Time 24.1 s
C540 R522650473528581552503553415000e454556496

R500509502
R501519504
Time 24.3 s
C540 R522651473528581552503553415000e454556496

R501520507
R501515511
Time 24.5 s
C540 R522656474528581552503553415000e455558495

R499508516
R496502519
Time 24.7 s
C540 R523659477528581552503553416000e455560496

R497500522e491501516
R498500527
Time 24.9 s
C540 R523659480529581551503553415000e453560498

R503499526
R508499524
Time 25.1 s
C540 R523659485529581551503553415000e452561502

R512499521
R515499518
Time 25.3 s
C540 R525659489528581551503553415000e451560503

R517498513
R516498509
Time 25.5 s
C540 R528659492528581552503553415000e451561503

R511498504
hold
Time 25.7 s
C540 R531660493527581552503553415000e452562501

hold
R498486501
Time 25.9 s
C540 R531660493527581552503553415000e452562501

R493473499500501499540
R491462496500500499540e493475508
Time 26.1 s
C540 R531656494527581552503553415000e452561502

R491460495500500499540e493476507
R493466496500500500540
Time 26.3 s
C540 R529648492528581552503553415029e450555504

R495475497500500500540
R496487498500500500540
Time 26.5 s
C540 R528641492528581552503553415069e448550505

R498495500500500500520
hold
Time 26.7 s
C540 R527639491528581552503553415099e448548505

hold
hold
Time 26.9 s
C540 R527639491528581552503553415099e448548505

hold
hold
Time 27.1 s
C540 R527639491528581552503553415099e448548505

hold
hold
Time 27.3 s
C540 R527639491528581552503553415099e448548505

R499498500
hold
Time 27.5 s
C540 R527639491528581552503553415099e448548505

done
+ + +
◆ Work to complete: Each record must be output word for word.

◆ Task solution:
Time 24.1 s
C540 R522650473528581552503553415000e454556496

R500509502
R501519504
Time 24.3 s
C540 R522651473528581552503553415000e454556496

R501520507
R501515511
Time 24.5 s
C540 R522656474528581552503553415000e455558495

R499508516
R496502519
Time 24.7 s
C540 R523659477528581552503553416000e455560496

R497500522e491501516
R498500527
Time 24.9 s
C540 R523659480529581551503553415000e453560498

R503499526
R508499524
Time 25.1 s
C540 R523659485529581551503553415000e452561502

R512499521
R515499518
Time 25.3 s
C540 R525659489528581551503553415000e451560503

R517498513
R516498509
Time 25.5 s
C540 R528659492528581552503553415000e451561503

R511498504
hold
Time 25.7 s
C540 R531660493527581552503553415000e452562501

hold
R498486501
Time 25.9 s
C540 R531660493527581552503553415000e452562501

R493473499500501499540
R491462496500500499540e493475508
Time 26.1 s
C540 R531656494527581552503553415000e452561502

R491460495500500499540e493476507
R493466496500500500540
Time 26.3 s
C540 R529648492528581552503553415029e450555504

R495475497500500500540
R496487498500500500540
Time 26.5 s
C540 R528641492528581552503553415069e448550505

R498495500500500500520
hold
Time 26.7 s
C540 R527639491528581552503553415099e448548505

hold
hold
Time 26.9 s
C540 R527639491528581552503553415099e448548505

hold
hold
Time 27.1 s
C540 R527639491528581552503553415099e448548505

hold
hold
Time 27.3 s
C540 R527639491528581552503553415099e448548505

R499498500
hold
Time 27.5 s
C540 R527639491528581552503553415099e448548505

done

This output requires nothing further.